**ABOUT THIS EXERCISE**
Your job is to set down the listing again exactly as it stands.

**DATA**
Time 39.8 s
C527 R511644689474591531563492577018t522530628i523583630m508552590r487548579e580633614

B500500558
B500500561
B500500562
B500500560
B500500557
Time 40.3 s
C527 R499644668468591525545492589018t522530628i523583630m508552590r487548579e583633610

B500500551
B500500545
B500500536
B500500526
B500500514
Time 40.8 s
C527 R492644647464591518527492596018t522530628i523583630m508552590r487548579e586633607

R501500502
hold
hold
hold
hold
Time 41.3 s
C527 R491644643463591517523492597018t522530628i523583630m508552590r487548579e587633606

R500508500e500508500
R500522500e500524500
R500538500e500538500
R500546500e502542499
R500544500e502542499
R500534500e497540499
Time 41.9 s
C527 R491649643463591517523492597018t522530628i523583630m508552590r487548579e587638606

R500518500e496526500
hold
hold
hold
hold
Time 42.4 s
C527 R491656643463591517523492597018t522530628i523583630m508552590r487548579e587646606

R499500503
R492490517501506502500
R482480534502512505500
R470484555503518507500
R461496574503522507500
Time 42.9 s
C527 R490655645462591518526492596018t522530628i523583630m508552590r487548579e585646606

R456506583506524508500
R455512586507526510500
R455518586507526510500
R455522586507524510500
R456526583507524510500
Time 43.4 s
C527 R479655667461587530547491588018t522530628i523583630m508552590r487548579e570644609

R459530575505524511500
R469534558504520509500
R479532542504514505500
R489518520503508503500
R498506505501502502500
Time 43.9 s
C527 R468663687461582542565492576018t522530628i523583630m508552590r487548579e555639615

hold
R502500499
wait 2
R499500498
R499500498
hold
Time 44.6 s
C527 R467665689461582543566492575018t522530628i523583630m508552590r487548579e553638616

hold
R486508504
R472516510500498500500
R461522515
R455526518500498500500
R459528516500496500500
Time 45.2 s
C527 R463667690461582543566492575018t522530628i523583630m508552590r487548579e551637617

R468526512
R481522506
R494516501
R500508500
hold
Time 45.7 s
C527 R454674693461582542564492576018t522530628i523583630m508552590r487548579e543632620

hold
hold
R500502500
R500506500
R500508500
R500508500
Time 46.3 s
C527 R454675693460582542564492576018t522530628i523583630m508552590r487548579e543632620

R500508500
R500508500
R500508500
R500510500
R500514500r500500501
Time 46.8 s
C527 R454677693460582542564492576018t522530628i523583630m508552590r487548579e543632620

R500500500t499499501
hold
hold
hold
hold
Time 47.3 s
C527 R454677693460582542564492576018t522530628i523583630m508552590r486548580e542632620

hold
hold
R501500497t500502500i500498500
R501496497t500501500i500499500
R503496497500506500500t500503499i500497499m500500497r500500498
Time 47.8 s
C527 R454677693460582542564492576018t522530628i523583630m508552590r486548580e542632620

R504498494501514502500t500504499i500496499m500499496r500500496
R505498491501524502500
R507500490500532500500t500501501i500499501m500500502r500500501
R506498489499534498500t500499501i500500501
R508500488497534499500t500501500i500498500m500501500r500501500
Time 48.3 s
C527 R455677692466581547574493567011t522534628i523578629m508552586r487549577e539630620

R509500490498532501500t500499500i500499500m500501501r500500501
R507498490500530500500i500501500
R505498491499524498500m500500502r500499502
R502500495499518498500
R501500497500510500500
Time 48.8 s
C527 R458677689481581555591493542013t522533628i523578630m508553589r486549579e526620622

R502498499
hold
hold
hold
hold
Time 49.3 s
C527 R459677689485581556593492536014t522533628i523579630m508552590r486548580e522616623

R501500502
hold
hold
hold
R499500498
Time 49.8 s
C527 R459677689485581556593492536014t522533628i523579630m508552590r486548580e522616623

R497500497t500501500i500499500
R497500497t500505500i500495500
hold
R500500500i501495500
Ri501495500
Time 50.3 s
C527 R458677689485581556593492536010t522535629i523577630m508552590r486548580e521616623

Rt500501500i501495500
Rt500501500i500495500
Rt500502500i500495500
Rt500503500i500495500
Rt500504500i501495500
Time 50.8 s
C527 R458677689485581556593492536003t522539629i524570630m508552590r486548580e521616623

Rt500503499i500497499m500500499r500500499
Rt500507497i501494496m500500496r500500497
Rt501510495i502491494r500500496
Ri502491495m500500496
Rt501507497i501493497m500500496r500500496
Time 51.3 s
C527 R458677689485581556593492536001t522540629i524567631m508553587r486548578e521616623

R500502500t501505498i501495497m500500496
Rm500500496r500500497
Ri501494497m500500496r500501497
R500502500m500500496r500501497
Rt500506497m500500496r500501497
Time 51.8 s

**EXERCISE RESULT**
Time 39.8 s
C527 R511644689474591531563492577018t522530628i523583630m508552590r487548579e580633614

B500500558
B500500561
B500500562
B500500560
B500500557
Time 40.3 s
C527 R499644668468591525545492589018t522530628i523583630m508552590r487548579e583633610

B500500551
B500500545
B500500536
B500500526
B500500514
Time 40.8 s
C527 R492644647464591518527492596018t522530628i523583630m508552590r487548579e586633607

R501500502
hold
hold
hold
hold
Time 41.3 s
C527 R491644643463591517523492597018t522530628i523583630m508552590r487548579e587633606

R500508500e500508500
R500522500e500524500
R500538500e500538500
R500546500e502542499
R500544500e502542499
R500534500e497540499
Time 41.9 s
C527 R491649643463591517523492597018t522530628i523583630m508552590r487548579e587638606

R500518500e496526500
hold
hold
hold
hold
Time 42.4 s
C527 R491656643463591517523492597018t522530628i523583630m508552590r487548579e587646606

R499500503
R492490517501506502500
R482480534502512505500
R470484555503518507500
R461496574503522507500
Time 42.9 s
C527 R490655645462591518526492596018t522530628i523583630m508552590r487548579e585646606

R456506583506524508500
R455512586507526510500
R455518586507526510500
R455522586507524510500
R456526583507524510500
Time 43.4 s
C527 R479655667461587530547491588018t522530628i523583630m508552590r487548579e570644609

R459530575505524511500
R469534558504520509500
R479532542504514505500
R489518520503508503500
R498506505501502502500
Time 43.9 s
C527 R468663687461582542565492576018t522530628i523583630m508552590r487548579e555639615

hold
R502500499
wait 2
R499500498
R499500498
hold
Time 44.6 s
C527 R467665689461582543566492575018t522530628i523583630m508552590r487548579e553638616

hold
R486508504
R472516510500498500500
R461522515
R455526518500498500500
R459528516500496500500
Time 45.2 s
C527 R463667690461582543566492575018t522530628i523583630m508552590r487548579e551637617

R468526512
R481522506
R494516501
R500508500
hold
Time 45.7 s
C527 R454674693461582542564492576018t522530628i523583630m508552590r487548579e543632620

hold
hold
R500502500
R500506500
R500508500
R500508500
Time 46.3 s
C527 R454675693460582542564492576018t522530628i523583630m508552590r487548579e543632620

R500508500
R500508500
R500508500
R500510500
R500514500r500500501
Time 46.8 s
C527 R454677693460582542564492576018t522530628i523583630m508552590r487548579e543632620

R500500500t499499501
hold
hold
hold
hold
Time 47.3 s
C527 R454677693460582542564492576018t522530628i523583630m508552590r486548580e542632620

hold
hold
R501500497t500502500i500498500
R501496497t500501500i500499500
R503496497500506500500t500503499i500497499m500500497r500500498
Time 47.8 s
C527 R454677693460582542564492576018t522530628i523583630m508552590r486548580e542632620

R504498494501514502500t500504499i500496499m500499496r500500496
R505498491501524502500
R507500490500532500500t500501501i500499501m500500502r500500501
R506498489499534498500t500499501i500500501
R508500488497534499500t500501500i500498500m500501500r500501500
Time 48.3 s
C527 R455677692466581547574493567011t522534628i523578629m508552586r487549577e539630620

R509500490498532501500t500499500i500499500m500501501r500500501
R507498490500530500500i500501500
R505498491499524498500m500500502r500499502
R502500495499518498500
R501500497500510500500
Time 48.8 s
C527 R458677689481581555591493542013t522533628i523578630m508553589r486549579e526620622

R502498499
hold
hold
hold
hold
Time 49.3 s
C527 R459677689485581556593492536014t522533628i523579630m508552590r486548580e522616623

R501500502
hold
hold
hold
R499500498
Time 49.8 s
C527 R459677689485581556593492536014t522533628i523579630m508552590r486548580e522616623

R497500497t500501500i500499500
R497500497t500505500i500495500
hold
R500500500i501495500
Ri501495500
Time 50.3 s
C527 R458677689485581556593492536010t522535629i523577630m508552590r486548580e521616623

Rt500501500i501495500
Rt500501500i500495500
Rt500502500i500495500
Rt500503500i500495500
Rt500504500i501495500
Time 50.8 s
C527 R458677689485581556593492536003t522539629i524570630m508552590r486548580e521616623

Rt500503499i500497499m500500499r500500499
Rt500507497i501494496m500500496r500500497
Rt501510495i502491494r500500496
Ri502491495m500500496
Rt501507497i501493497m500500496r500500496
Time 51.3 s
C527 R458677689485581556593492536001t522540629i524567631m508553587r486548578e521616623

R500502500t501505498i501495497m500500496
Rm500500496r500500497
Ri501494497m500500496r500501497
R500502500m500500496r500501497
Rt500506497m500500496r500501497
Time 51.8 s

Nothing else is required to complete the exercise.